La productivité des services financiers n’augmente pas en proportion des efforts réalisés en matière de relation client, les causes organisationnelles sont majeures. L’organisation de nombreuses banques en caisse nationale et caisses régionales rend difficile les échanges entre les différents niveaux de la structure.

Les systèmes d’information ne sont pas toujours unifiés entre toutes les structures et les logiciels ne sont pas encore tous en phase avec cette nouvelle approche du client. Ces difficultés viennent renforcer les freins au changement de la part du personnel.

Les applications de GRC, ne sont pas des outils miracles pour comprendre le client et répondre à ses besoins ; elles nécessitent une implication de l’ensemble de l’entreprise bancaire et une réorganisation des fonctions vers le client. Sans cette réorganisation, la GRC ne devient qu’un coût et reste sans intérêt pour la productivité bancaire.

Conclusion.

La mise en place de la GRC vise à augmenter la rentabilité des clients par des ventes additives, une réduction du coût de gestion des clients et une fidélité accrue. La personnalisation de la relation mise en œuvre ne peut être généralisée à l’ensemble des clients. Comme nous l’avons montré, la multiplication des canaux de contact doit permettre de choisir le meilleur canal pour chacun des clients en fonction de son potentiel.

Tous n’ont pas vocation à être fidélisés. Il faut également distinguer deux types de fidélités (105) ; la fidélité attitudinale qui reflète une préférence ou un engagement vis-à-vis de la banque et une fidélité comportementale qui peut se mesurer par le nombre de produits détenus et la possession d’un interlocuteur bancaire unique. Une relation client réussie implique une véritable fidélité de la part du client incluant les deux facettes de la fidélité : la préférence pour la banque et un comportement exclusif envers cette banque. La vente de packages bancaires, de plus en plus courante dans la banque commerciale, donne seulement une impression de fidélité des clients, elle les met dans un état de dépendance qui surestime le succès des opérations commerciales. Penser que le client est devenu fidèle s’avère dangereux pour le long terme.
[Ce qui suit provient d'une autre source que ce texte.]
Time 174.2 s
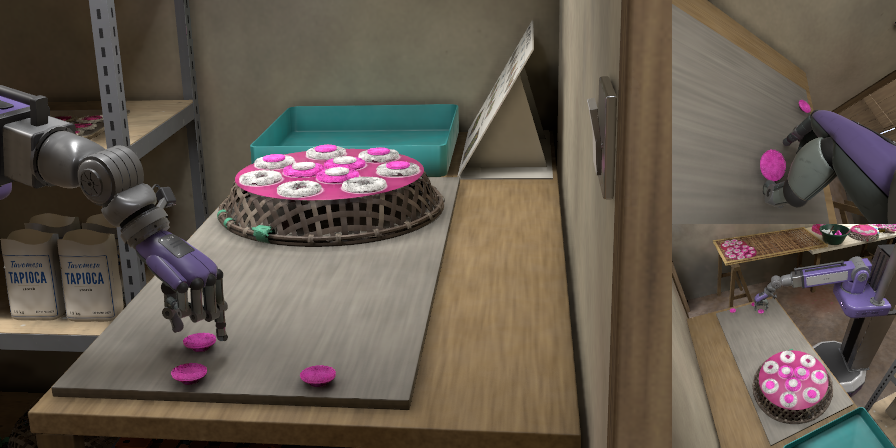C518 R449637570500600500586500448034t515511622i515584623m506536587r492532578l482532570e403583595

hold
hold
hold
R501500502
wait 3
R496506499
On peut, néanmoins, se demander si la mise en place d’un système de gestion de la relation client dans le secteur bancaire a réellement permis le développement de la relation entre les banques et leurs clients ; ceux-ci sont invités à utiliser les canaux impersonnels pour la majeure partie de leurs opérations bancaires courantes et la relation entre le client et le conseiller n’est favorisée que si elle donne lieu à court terme à la création d’une valeur ajoutée pour la banque, soit la vente d’un produit ou d’un service bancaire.

Le marketing relationnel se différencie du marketing transactionnel par la perspective à long terme qu’il privilégie ; la recherche de l’efficacité à court terme de tout contact client éloigne peut-être la banque du modèle relationnel initialement recherché. On peut se demander quelle sera la réaction des clients lorsqu’ils percevront que la gestion de la relation client s’assimile parfois plus à la de la gestion des transactions clients. Des comportements opportunistes pourraient alors se développer.
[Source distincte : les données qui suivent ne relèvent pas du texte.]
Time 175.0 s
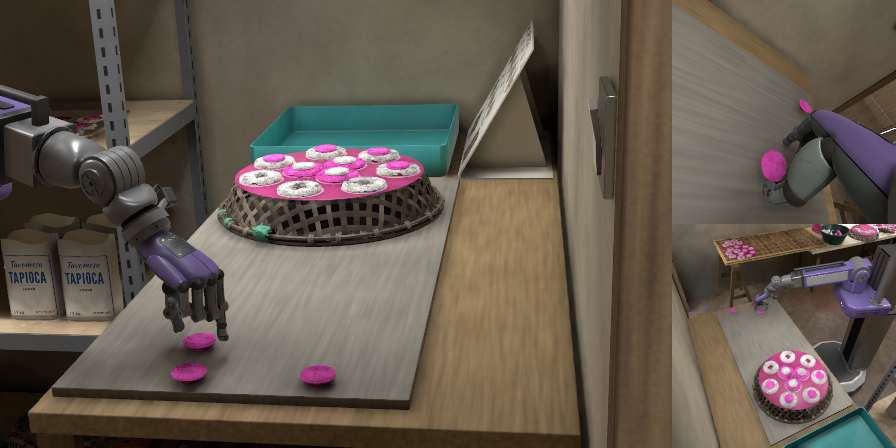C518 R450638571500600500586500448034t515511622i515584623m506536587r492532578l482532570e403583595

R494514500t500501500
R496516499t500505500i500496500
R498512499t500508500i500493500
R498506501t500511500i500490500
(105) – Des Garets V., Lamarque E., Plichon V., « La Relation entreprises – clients : de la fidélité à la dépendance », Revue française de gestion, vol. 29, n° 144, Juin 2003, p. 33.
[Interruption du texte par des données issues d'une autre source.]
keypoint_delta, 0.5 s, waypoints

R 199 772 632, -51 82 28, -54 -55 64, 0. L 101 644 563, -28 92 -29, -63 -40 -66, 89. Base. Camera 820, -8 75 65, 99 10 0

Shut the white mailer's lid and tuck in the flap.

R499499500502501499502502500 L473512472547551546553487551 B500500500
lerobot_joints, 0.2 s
Quoiqu’il en soit, opérations marketing, orientation client et stratégie bancaire sont liées ; elles nécessitent une réflexion globale sur les cibles à privilégier, les canaux à mettre en œuvre et les systèmes d’information nécessaires. C’est dans une “réflexion plus large” sur l’organisation de l’entreprise bancaire qu’on trouvera le succès de ces opérations.